Corée du Nord : la démocratie vient en mangeant

Publié le 13 novembre 2006 Lecture : 3 minutes.

Les Américains ont beaucoup polémiqué, ces derniers temps, pour savoir qui, de Bill Clinton ou de George W. Bush, portait la plus grande responsabilité de l’essai nucléaire nord-coréen. Clinton a hérité d’une situation, qui, si elle avait perduré, aurait permis à la Corée du Nord de disposer aujourd’hui de centaines d’armes nucléaires. Au lieu de quoi Clinton a négocié un accord avec les Nord-Coréens grâce auquel ceux-ci n’ont pas produit un gramme de plutonium de plus pendant les huit années de sa présidence. De son côté, Bush a hérité du gel du programme nucléaire nord-coréen et, s’il s’en était satisfait, Pyongyang n’aurait pas produit davantage de plutonium. Mais Bush s’est opposé à la volonté de dialogue de Colin Powell – avec ce résultat que la Corée du Nord a mouliné au nez et à sa barbe assez de plutonium pour fabriquer peut-être huit bombes atomiques.
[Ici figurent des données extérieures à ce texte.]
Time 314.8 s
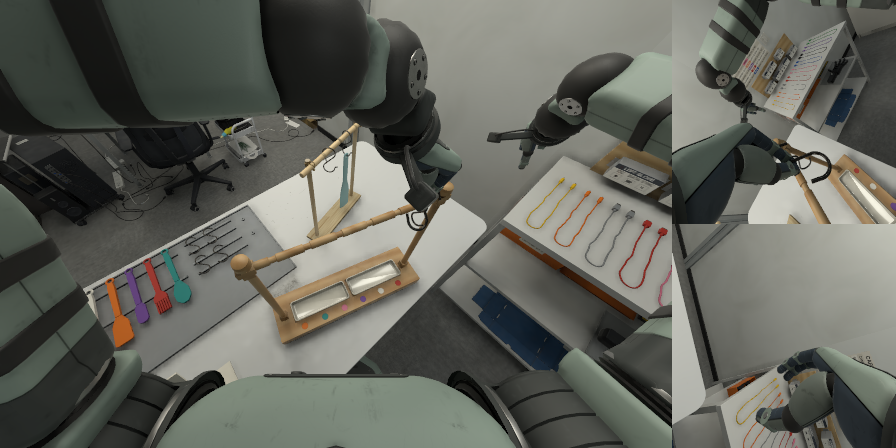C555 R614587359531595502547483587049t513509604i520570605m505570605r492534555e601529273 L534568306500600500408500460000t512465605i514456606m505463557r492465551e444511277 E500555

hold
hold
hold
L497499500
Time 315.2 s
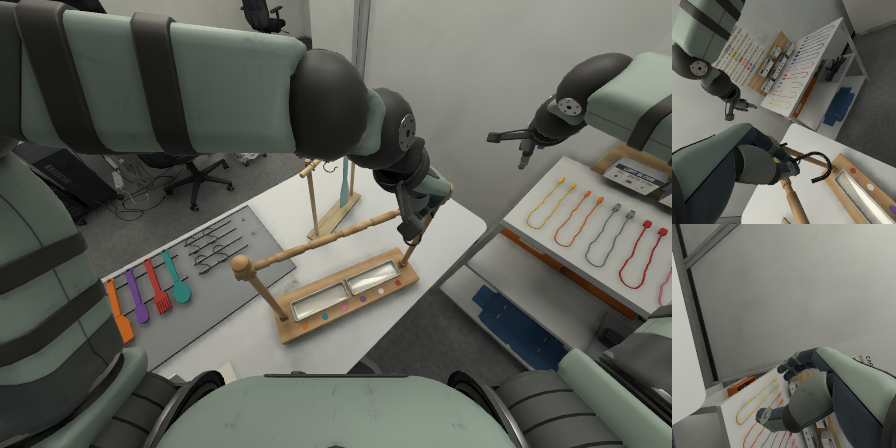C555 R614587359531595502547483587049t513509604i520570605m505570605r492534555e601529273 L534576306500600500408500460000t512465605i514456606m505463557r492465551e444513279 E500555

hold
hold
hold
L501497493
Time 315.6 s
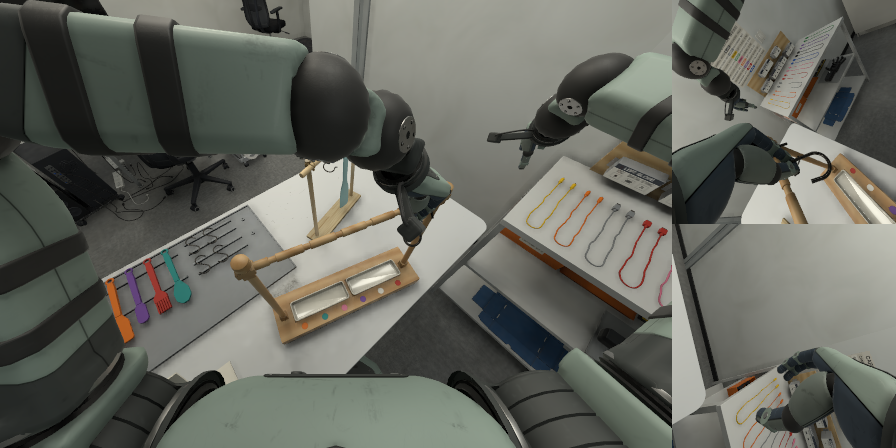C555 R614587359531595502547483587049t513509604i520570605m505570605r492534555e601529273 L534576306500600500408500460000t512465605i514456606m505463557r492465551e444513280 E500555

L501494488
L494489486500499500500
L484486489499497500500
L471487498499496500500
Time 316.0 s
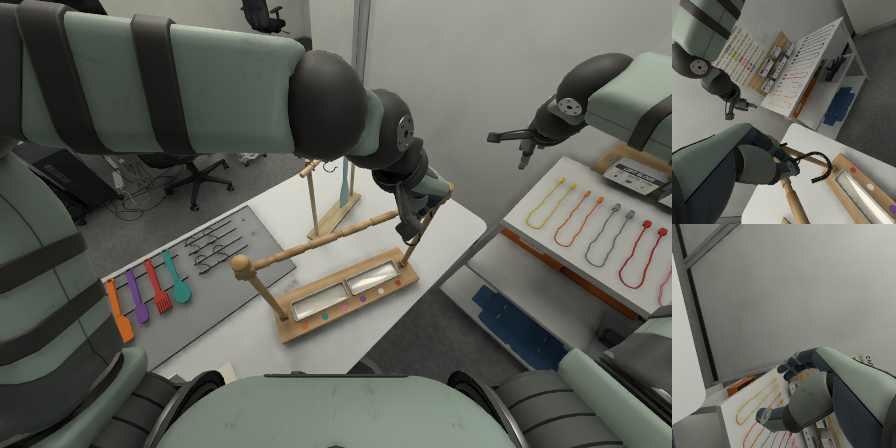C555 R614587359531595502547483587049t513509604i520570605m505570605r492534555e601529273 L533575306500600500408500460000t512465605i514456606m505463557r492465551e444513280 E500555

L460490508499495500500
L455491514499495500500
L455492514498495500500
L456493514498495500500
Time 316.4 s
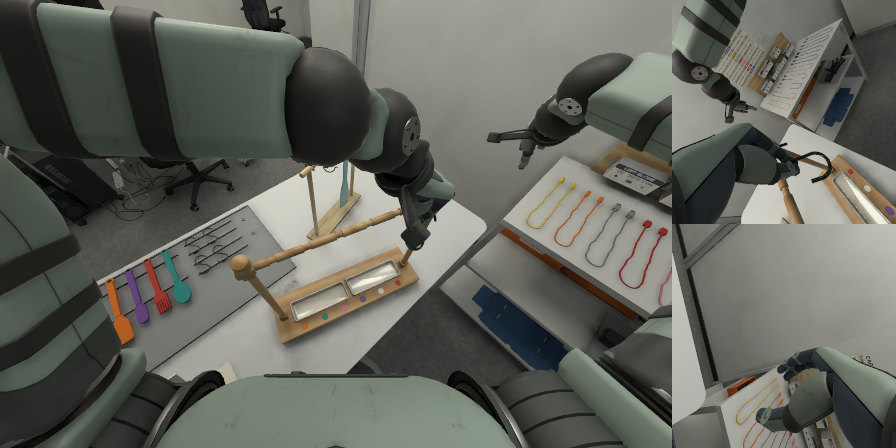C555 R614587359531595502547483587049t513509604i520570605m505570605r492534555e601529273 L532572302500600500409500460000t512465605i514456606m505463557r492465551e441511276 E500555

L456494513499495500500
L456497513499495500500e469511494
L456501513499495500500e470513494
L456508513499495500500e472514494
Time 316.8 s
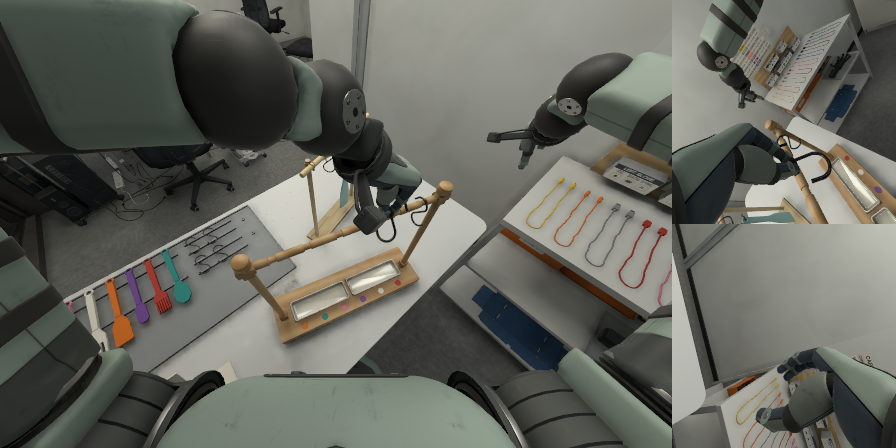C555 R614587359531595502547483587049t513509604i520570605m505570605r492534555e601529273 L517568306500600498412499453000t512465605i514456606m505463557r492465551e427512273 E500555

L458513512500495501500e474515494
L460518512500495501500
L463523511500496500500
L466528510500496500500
De manière plus générale, l’essai nucléaire nord-coréen et le fait que Kim Jong-il est toujours au pouvoir représentent moins un échec de Clinton ou de Bush que la faillite d’une politique partisane des États-Unis visant depuis des décennies à isoler Pyongyang. Si les régimes de Corée du Nord, de Cuba, de Birmanie et d’Iran battent des records mondiaux de longévité, c’est en partie à cause des sanctions et de l’isolement que l’Amérique leur a imposés. Cela leur a plutôt réussi, car leurs dirigeants y ont trouvé une excuse à leurs échecs économiques et un bon prétexte pour se draper dans les plis du nationalisme.
Kim Jong-il sait parfaitement que la meilleure chance de survie du totalitarisme nord-coréen réside dans le formol de son propre isolement. De fait, Kim a imposé des sanctions à son propre pays, et l’Amérique l’a soutenu. Dans les années 1970, la Corée du Nord a mis le nez hors de sa coquille. Elle a négocié avec la Corée du Sud, recherché des investisseurs étrangers et proposé à Jimmy Carter l’ouverture de négociations. Carter a envisagé la possibilité d’une conférence au sommet avec les dirigeants des deux Corées, mais il a dû l’abandonner quand il a vu la réaction horrifiée de ses collaborateurs.
Pourtant, si les Américains avaient organisé une telle rencontre et progressivement encouragé des contacts, notamment commerciaux, le régime nord-coréen serait peut-être aujourd’hui mort et enterré. J’ai moi-même vécu en Chine dans les années 1980 et 1990, à une époque où l’idéologie communiste s’effondrait, et je suis convaincu que le meilleur moyen d’ébranler le gouvernement nord-coréen serait d’envoyer là-bas des dirigeants d’entreprise, de préférence un peu obèses. Dans un pays comme la Corée du Nord, où la réponse du gouvernement à la famine s’est limitée à la diffusion d’un documentaire télévisé sur un homme qui avait éclaté pour avoir mangé trop de riz, rien ne pourrait être plus subversif que des étrangers un peu replets.
Bush a raison de vouloir punir la Corée du Nord, qui a défié le monde avec son essai nucléaire. Et l’administration américaine a eu raison, ces dernières semaines, d’élaborer une liste de sanctions. Mais si la Corée du Nord accepte de s’asseoir à la table des négociations à six, les États-Unis devraient en profiter pour remettre en cause une stratégie qui tend à l’isolement du pays le plus isolé du monde et dont l’échec est depuis longtemps avéré. C’est à tort, par exemple, que les États-Unis reprochent aux Sud-Coréens – plus concernés que quiconque et qui comprennent mieux qu’eux les Nord-Coréens – de faire tourner des usines dans la zone industrielle de Kaesong, en Corée du Nord. Il est de fait que les ouvriers nord-coréens n’ont aucun droit et que Pyongyang se servira des devises ainsi gagnées pour renforcer son armée. Mais ces usines sud-coréennes devraient employer 700 000 ouvriers en 2012. Si la Corée du Nord peut survivre à des sanctions sévères, je ne pense pas, en revanche, que le régime survive à la présence de 700 000 de ses ressortissants qui travailleraient pour des capitalistes sud-coréens et découvriraient que les gens du Sud sont si riches et si gâtés qu’ils refusent de manger du riz mélangé à des cailloux.
La pire menace pour le régime nord-coréen ne vient pas des navires de guerre américains, mais du spectacle d’autres Coréens, qui font, eux, un régime pour maigrir, écoutent des chansons d’amour sur leurs iPod ou regardent à la télévision des comédies décadentes. Cessons donc d’aider le « Grand Leader » à isoler son propre peuple.